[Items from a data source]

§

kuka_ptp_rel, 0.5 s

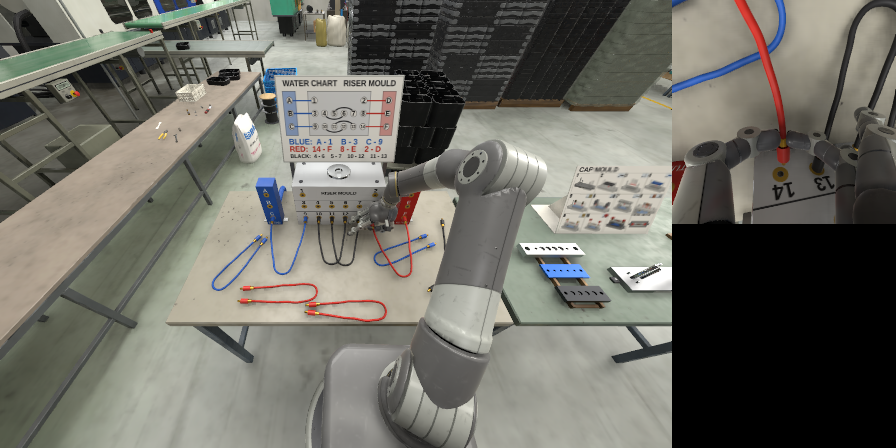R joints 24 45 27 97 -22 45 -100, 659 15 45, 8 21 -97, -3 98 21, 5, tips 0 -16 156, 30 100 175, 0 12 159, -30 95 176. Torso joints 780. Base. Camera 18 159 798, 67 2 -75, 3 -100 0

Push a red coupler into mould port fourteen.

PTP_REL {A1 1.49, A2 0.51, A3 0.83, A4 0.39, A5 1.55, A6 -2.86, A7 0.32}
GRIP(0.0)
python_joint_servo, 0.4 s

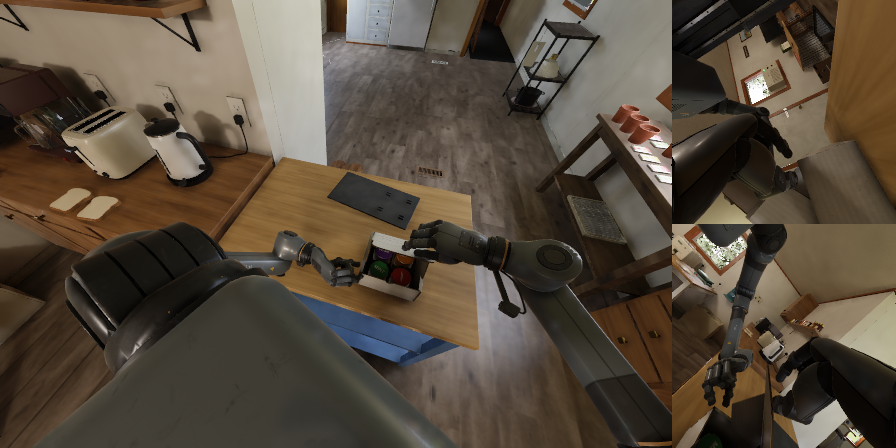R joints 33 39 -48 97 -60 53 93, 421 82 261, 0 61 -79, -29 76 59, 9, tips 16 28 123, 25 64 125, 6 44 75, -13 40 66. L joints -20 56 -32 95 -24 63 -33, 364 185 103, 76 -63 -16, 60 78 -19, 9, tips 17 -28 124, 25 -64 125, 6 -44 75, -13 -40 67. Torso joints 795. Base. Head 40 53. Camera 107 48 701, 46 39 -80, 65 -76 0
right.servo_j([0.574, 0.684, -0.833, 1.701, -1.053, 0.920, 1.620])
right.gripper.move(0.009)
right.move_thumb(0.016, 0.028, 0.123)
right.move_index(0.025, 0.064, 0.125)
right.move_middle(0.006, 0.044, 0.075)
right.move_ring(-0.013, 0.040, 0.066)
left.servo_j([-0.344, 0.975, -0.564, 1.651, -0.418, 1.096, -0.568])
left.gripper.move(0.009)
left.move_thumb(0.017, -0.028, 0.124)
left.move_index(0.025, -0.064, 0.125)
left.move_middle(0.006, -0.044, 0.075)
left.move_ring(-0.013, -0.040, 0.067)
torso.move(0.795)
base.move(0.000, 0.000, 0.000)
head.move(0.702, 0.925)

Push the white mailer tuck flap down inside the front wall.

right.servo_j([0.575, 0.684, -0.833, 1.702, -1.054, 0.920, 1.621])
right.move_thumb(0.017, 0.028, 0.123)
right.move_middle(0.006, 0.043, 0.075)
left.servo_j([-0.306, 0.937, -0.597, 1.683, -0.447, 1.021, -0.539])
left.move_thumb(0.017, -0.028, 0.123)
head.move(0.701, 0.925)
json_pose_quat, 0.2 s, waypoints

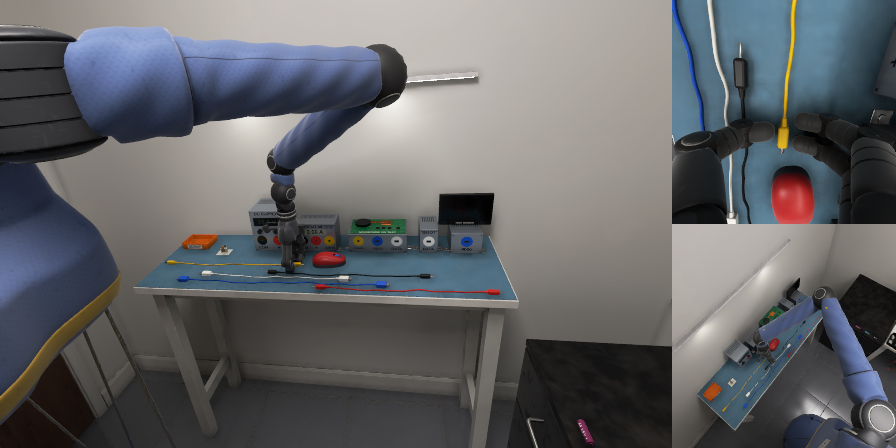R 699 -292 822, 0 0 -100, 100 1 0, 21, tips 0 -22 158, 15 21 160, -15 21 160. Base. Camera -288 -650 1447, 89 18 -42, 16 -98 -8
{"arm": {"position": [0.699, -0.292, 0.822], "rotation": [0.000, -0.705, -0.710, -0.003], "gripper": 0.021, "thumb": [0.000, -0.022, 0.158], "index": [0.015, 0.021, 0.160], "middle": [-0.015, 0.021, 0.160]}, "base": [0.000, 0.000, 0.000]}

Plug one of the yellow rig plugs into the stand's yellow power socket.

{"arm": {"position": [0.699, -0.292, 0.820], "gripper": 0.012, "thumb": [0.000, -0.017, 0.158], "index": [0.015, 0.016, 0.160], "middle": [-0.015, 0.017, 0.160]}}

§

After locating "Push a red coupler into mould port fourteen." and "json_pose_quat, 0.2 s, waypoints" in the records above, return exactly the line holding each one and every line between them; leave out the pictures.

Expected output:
Push a red coupler into mould port fourteen.

PTP_REL {A1 1.49, A2 0.51, A3 0.83, A4 0.39, A5 1.55, A6 -2.86, A7 0.32}
GRIP(0.0)
python_joint_servo, 0.4 s

R joints 33 39 -48 97 -60 53 93, 421 82 261, 0 61 -79, -29 76 59, 9, tips 16 28 123, 25 64 125, 6 44 75, -13 40 66. L joints -20 56 -32 95 -24 63 -33, 364 185 103, 76 -63 -16, 60 78 -19, 9, tips 17 -28 124, 25 -64 125, 6 -44 75, -13 -40 67. Torso joints 795. Base. Head 40 53. Camera 107 48 701, 46 39 -80, 65 -76 0
right.servo_j([0.574, 0.684, -0.833, 1.701, -1.053, 0.920, 1.620])
right.gripper.move(0.009)
right.move_thumb(0.016, 0.028, 0.123)
right.move_index(0.025, 0.064, 0.125)
right.move_middle(0.006, 0.044, 0.075)
right.move_ring(-0.013, 0.040, 0.066)
left.servo_j([-0.344, 0.975, -0.564, 1.651, -0.418, 1.096, -0.568])
left.gripper.move(0.009)
left.move_thumb(0.017, -0.028, 0.124)
left.move_index(0.025, -0.064, 0.125)
left.move_middle(0.006, -0.044, 0.075)
left.move_ring(-0.013, -0.040, 0.067)
torso.move(0.795)
base.move(0.000, 0.000, 0.000)
head.move(0.702, 0.925)

Push the white mailer tuck flap down inside the front wall.

right.servo_j([0.575, 0.684, -0.833, 1.702, -1.054, 0.920, 1.621])
right.move_thumb(0.017, 0.028, 0.123)
right.move_middle(0.006, 0.043, 0.075)
left.servo_j([-0.306, 0.937, -0.597, 1.683, -0.447, 1.021, -0.539])
left.move_thumb(0.017, -0.028, 0.123)
head.move(0.701, 0.925)
json_pose_quat, 0.2 s, waypoints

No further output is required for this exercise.